Shame is an accumulation of painful feelings that come with the belief that who we are is not good enough.  It is wrapped in words like, “I’m stupid, bad, ugly, and dirty, damaged, or damaged goods.  Physical and emotional abandonment coupled with distorted or undefined boundaries are the root cause of shame.

 

In order to bring wholeness to in the life of one who experienced addictive behavior during childhood they need to acknowledge suppressed feelings, grieving losses and hurts.  Next build healthy boundaries by increasing self-awareness, identifying childhood violations and the offenders, express feelings about them and what was done then examine the state or your boundaries in your present relationships and clean them up if necessary.  Eleanor Roosevelt once said, “No one can make you feel inferior without your consent.” This quote to me is empowering as it relates to personal boundaries.

 

Philippians 4:7-9 (NASB)

7And the peace of God, which surpasses all comprehension, will guard your hearts and your minds in Christ Jesus. 8Finally, brethren, whatever is true, whatever is honorable, whatever is right, whatever is pure, whatever is lovely, whatever is of good repute, if there is any excellence and if anything worthy of praise, dwell on these things.  9The things you have learned and received and heard and seen in me practice these things, and the God of peace will be with you.

 

  

Proverbs 23:6-8 (ASV)

6 Eat thou not the bread of him that hath an evil eye, Neither desire thou his dainties: 7 For as he thinketh within himself, so is he: Eat and drink, saith he to thee; But his heart is not with thee.

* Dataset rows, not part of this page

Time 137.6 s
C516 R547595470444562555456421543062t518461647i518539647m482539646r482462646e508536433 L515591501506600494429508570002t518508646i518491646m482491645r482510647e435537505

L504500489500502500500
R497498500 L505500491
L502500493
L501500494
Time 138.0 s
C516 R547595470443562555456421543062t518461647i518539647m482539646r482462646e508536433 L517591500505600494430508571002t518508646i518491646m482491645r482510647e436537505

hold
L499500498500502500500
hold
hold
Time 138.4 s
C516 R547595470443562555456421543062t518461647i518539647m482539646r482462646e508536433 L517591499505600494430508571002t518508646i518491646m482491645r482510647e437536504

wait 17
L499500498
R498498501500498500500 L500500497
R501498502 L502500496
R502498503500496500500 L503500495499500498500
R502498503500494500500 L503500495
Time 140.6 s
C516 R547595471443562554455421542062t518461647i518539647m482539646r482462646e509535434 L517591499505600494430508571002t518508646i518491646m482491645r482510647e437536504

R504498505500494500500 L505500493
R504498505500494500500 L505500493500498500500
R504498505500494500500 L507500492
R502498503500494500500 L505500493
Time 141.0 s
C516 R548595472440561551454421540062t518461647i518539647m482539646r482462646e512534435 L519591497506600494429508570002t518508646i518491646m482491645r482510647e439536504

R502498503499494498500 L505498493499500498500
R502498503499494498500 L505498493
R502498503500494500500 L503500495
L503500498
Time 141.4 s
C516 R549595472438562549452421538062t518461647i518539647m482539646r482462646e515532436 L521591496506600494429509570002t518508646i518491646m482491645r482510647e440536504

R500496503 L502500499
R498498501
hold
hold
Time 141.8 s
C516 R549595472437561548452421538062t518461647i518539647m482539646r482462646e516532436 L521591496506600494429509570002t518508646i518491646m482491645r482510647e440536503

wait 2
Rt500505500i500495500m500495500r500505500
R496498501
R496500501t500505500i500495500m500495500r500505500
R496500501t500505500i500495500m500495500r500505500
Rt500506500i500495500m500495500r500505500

Bryan Robinson, author of “Heal Your Self-Esteem: Recovery from Addictive Thinking” suggests that by changing how we think we can literally change how our personal lives are manifested.  He calls it applying healing patterns of thinking.  There are as follows:

 

  1. Principle of Perception.  Our perceptions of ourselves and the world are shaped by mental pictures of past reality that can be changed
  2. Principle of Choice.  We always have the power to choose how we will think, feel and behave; no matter how hopeless our lives seem to be.
  3. Principle of Vacuum.  Getting rid of addictive thoughts and feelings clears a pace for us to receive healing and happiness in our lives.
  4. Principle of Optimism. We can create a positive outlook and by looking on the positive side of situations rather than the negative side.
  5. Principle of Expectation.  Our expectations have self-fulfilling effects that create our experiences and thus our experiences of life become whatever we expect them to be.
  6. Principle of Harmony.  Our lives work when we align our thoughts, feelings, and actions to fit into the grand harmony of nature, rather than resist the natural force of the universe.
  7. Principle of Empowerment.  We are empowered when we think of ourselves as survivors instead of victims of life and when we accept responsibility for our thoughts, feelings, and actions.
  8. Principle of the Boomerang.  The thoughts we put out from within eventually come back to us in one form or another, just like a boomerang.
  9. Principle of Magnetism.  We attract people into our lives who think, feel, and behave like us and thus people closest to us are mirrors of ourselves.
  10. Principle of the Inner Guru.  Healing addictive thoughts and lifestyles come from the inside out not the outside in.

The addictive thinker can apply these principles replacing images in their mental scrapbook, letting go of unhealthy attitudes and behaviors that held them captive, moving from seeking approval from others to accepting themselves as God wonderful creation filled with peace.